Che: Plugin brokering sometimes fails due to WebSocket closing

Created on 26 Nov 2019 · 3Comments · Source: eclipse/che

I've got a relatively large VS Code extension (~30 MB) that I'm trying to load into my Che workspace. You can find the meta.yaml for the associated Che plugin here

We're finding that our internal OCP4 clusters have a relatively slow connection to the download server where the extension is hosted (http://download.eclipse.org/), and thus the plugin brokering sometimes times out. So we've set CHE_WORKSPACE_PLUGIN__BROKER_WAIT__TIMEOUT__MIN to a larger value (like 15 minutes), to prevent this.
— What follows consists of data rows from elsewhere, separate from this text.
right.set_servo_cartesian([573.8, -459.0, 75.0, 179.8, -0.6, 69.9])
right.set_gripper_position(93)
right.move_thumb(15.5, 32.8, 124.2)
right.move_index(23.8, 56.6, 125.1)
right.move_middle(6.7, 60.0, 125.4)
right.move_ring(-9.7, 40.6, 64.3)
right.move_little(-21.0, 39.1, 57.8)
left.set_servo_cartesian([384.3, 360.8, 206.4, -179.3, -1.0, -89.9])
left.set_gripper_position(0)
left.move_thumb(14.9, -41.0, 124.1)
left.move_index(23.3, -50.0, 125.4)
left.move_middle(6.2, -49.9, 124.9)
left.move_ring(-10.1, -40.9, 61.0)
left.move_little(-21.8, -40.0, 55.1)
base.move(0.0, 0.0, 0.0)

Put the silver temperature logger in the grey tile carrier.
However, we're still finding that plugin brokering is still occasionally failing even after setting a larger timeout, but this time because the Websocket appears to get disconnected and then the plugin broker crashes. We see the following in the logs for the plugin broker:

2019/11/26 16:44:23 Copying VS Code plugin ''
2019/11/26 16:44:23 Copying VS Code extension archive from '/tmp/vscode-extension-broker782205207/codewind-theia.vsix' to '/plugins/eclipse.codewind-plugin.latest.oapumhxgpi.codewind-theia.vsix' for plugin ''
2019/11/26 16:44:23 Trying to send event of type 'broker/log' to closed tunnel 'tunnel-1'

Which corresponds to this line in the plugin broker calling log.Fatal (which causes the plugin broker to exit):
https://github.com/eclipse/che-plugin-broker/blob/21952b6098bd8edab883c290561f6e1cd08d22da/common/connect.go#L35

log.Fatalf("Trying to send event of type '%s' to closed tunnel '%s'", e.Type(), tb.tunnel.ID())

Should the WebSocket attempt to reconnect here instead rather than crashing? Is there anything that can be done to prevent the WebSocket from disconnecting?

areplugin-broker lifecyclstale severitP2

Source

johnmcollier

Most helpful comment

@johnmcollier a possible workaround for your issue: using an offline plugin-registry.

@amisevsk I am setting severity/P2 because I think that you are in the middle of a refactoring of the plugin broker and it may address this problem (hence there is no real need to add this issue to next sprint backlog). But I may be wrong and we may need a P1 here to make sure that it gets included in the next sprints.